Patriots official says any action against Kaczur a team matter

Expected in court on drug charge

Email|Print|Single Page| Text size + By John R. Ellement
Globe Staff / June 7, 2008

New England Patriots offensive lineman Nicholas Kaczur will remain on the team despite the fact that he is facing a drug possession charge in New York state, the team said yesterday.

A team spokesman also had no comment on what disciplinary action, if any, Kaczur would face once the charges are formally filed or if he is found guilty. "We handle those matters internally," said spokesman Stacey James.

Kaczur, who declined to speak with reporters at the Patriots minicamp in Foxborough yesterday, was arrested by New York State Police troopers on April 27 when they found a small amount of the prescription painkiller OxyContin inside his truck after he was stopped for speeding on the New York State Thruway, officials have said.

He then cooperated with federal authorities in an undercover operation that led to the arrest of his alleged supplier.

Kaczur was ordered to appear in Whitestown (N.Y.) Town Court on May 12, but Oneida District Attorney Scott D. McNamara said yesterday he was asked to keep Kaczur's arrest secret, which he did. He refused to say who sought his assistance.

"I'm not going to answer that," McNamara said in a telephone interview.

According to court records, two people familiar with the investigation, and the defense lawyer for the alleged drug dealer, Kaczur was the "cooperating witness" who wore a hidden audiotape device for the Drug Enforcement Administration and allegedly purchased hundreds of OxyContin pills from Daniel Ekasala three times in May.

Ekasala, 35, of Saugus, pleaded not guilty Wednesday in US District Court in Boston to three counts of possession of oxycodone with intent to distribute, based on those controlled buys. Kaczur allegedly paid $3,900 each time to buy 100 OxyContin pills, according to US District Court records.

Ekasala remains free on bail. His lawyer, Bernard Grossberg, could not be reached for comment.

In Foxborough yesterday, Kaczur stretched in his customary spot along the back row of offensive players, wearing a white No. 77 jersey. He participated throughout a 90-minute practice, lining up at the right guard position along the offensive line, not his customary right tackle spot.

Kaczur will be expected to show up in person at the Whitestown Town Court, which McNamara said is a 200-year-old building where court is open one day a week from 3 to 7 p.m. Kaczur was within the town's borders when he was stopped on the highway.

McNamara said he is trying to arrange a time and date with Kaczur's lawyer, Steven J. Comen, to handle what he expects to be a brief court appearance by the Attleboro resident. McNamara said it would be within the next two weeks.

Comen, in a telephone interview, declined to discuss the case. "Out of respect for the ongoing legal process, we cannot comment at this time," he said.

McNamara said the maximum sentence Kaczur would face if convicted would be one year in prison, under what New York state considers a seventh-degree charge of illegal possession of prescription drugs.

The prosecutor said he has not decided how the criminal case will be resolved, but insisted he will not be swayed by Kaczur's day job.

"Because he is a pro football player for the New England Patriots, it really doesn't affect my decision," he said. "I don't have a specific policy. You just handle each case by what is a fair and right and appropriate disposition. . . . It's a run-of-the mill case to me."

McNamara said one reason he agreed to the delay was his belief that Kaczur would be easily within reach of law enforcement.

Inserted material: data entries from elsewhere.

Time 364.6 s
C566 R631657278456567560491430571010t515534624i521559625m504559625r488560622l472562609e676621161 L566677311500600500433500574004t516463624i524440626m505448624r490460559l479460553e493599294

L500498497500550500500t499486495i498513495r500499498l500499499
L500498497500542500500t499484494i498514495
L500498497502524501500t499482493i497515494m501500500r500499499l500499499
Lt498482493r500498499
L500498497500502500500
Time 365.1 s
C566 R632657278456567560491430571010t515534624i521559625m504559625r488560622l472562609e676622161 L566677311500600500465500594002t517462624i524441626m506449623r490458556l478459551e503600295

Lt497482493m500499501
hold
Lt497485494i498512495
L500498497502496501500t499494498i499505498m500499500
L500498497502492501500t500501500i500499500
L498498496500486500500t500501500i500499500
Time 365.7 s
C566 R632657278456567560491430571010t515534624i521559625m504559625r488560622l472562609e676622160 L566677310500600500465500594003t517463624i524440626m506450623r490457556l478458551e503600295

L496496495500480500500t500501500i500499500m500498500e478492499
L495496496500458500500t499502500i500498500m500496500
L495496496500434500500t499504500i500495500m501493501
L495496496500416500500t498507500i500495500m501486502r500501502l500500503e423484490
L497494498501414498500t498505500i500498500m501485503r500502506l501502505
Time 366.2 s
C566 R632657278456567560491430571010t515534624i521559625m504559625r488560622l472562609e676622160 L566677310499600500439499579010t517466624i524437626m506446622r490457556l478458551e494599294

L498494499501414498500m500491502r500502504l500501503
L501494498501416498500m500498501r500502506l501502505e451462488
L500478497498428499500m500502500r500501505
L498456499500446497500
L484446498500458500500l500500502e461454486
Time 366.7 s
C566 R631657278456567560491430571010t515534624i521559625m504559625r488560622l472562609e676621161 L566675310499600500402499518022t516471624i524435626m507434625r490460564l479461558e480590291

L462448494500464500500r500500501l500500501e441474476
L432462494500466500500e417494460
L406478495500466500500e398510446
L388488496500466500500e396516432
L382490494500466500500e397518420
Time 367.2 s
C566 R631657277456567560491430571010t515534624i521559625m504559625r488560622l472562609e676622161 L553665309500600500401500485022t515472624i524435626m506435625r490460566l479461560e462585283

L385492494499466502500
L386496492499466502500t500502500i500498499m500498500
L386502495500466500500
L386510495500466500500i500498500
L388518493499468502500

"I knew he would be a lot easier to find than a lot of people," he said. "His employment would help me locate him pretty easily."

Kaczur isn't the only Patriots player who has had problems with the law relating to drugs recently. Defensive back Willie Andrews was arrested in February after Lowell police allegedly found a half-pound of marijuana and $6,808 in cash in his vehicle.

In May, Andrews had his case continued without a finding in Lowell District Court. If he does not violate his probation for a year, the charges will be dismissed.

Running back Kevin Faulk was also charged with misdemeanor possession of marijuana in February in Louisiana. And safety Rodney Harrison apologized and was suspended four games last season by the NFL for purchasing human growth hormone.

Andrews, Faulk, and Harrison all also worked out at yesterday's minicamp.

Mike Reiss of the Globe staff contributed to this report.

The lineman is expected to appear in a 200-year-old building where court is in session one day a week from 3 to 7 p.m.